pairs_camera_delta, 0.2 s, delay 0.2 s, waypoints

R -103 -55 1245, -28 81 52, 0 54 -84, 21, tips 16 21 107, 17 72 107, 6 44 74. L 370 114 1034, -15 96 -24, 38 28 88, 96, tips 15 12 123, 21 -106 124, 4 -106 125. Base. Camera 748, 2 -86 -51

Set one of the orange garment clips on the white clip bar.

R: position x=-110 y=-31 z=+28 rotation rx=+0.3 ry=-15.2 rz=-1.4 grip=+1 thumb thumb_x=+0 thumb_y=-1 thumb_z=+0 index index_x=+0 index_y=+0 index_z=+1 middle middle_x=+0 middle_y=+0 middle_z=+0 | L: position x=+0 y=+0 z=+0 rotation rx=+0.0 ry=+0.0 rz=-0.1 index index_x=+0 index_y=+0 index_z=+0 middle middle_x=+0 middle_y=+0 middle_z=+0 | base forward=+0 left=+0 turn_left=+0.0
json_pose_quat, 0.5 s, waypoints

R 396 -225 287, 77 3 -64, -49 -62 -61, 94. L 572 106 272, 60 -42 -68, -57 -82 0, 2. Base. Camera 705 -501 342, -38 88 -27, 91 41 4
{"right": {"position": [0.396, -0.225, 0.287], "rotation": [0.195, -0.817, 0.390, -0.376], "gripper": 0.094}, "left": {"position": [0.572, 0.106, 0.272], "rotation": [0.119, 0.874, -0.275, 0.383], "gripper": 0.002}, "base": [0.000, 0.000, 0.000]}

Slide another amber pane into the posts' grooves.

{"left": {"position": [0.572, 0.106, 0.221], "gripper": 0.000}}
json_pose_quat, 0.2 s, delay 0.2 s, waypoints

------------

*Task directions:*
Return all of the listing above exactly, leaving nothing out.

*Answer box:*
pairs_camera_delta, 0.2 s, delay 0.2 s, waypoints

R -103 -55 1245, -28 81 52, 0 54 -84, 21, tips 16 21 107, 17 72 107, 6 44 74. L 370 114 1034, -15 96 -24, 38 28 88, 96, tips 15 12 123, 21 -106 124, 4 -106 125. Base. Camera 748, 2 -86 -51

Set one of the orange garment clips on the white clip bar.

R: position x=-110 y=-31 z=+28 rotation rx=+0.3 ry=-15.2 rz=-1.4 grip=+1 thumb thumb_x=+0 thumb_y=-1 thumb_z=+0 index index_x=+0 index_y=+0 index_z=+1 middle middle_x=+0 middle_y=+0 middle_z=+0 | L: position x=+0 y=+0 z=+0 rotation rx=+0.0 ry=+0.0 rz=-0.1 index index_x=+0 index_y=+0 index_z=+0 middle middle_x=+0 middle_y=+0 middle_z=+0 | base forward=+0 left=+0 turn_left=+0.0
json_pose_quat, 0.5 s, waypoints

R 396 -225 287, 77 3 -64, -49 -62 -61, 94. L 572 106 272, 60 -42 -68, -57 -82 0, 2. Base. Camera 705 -501 342, -38 88 -27, 91 41 4
{"right": {"position": [0.396, -0.225, 0.287], "rotation": [0.195, -0.817, 0.390, -0.376], "gripper": 0.094}, "left": {"position": [0.572, 0.106, 0.272], "rotation": [0.119, 0.874, -0.275, 0.383], "gripper": 0.002}, "base": [0.000, 0.000, 0.000]}

Slide another amber pane into the posts' grooves.

{"left": {"position": [0.572, 0.106, 0.221], "gripper": 0.000}}
json_pose_quat, 0.2 s, delay 0.2 s, waypoints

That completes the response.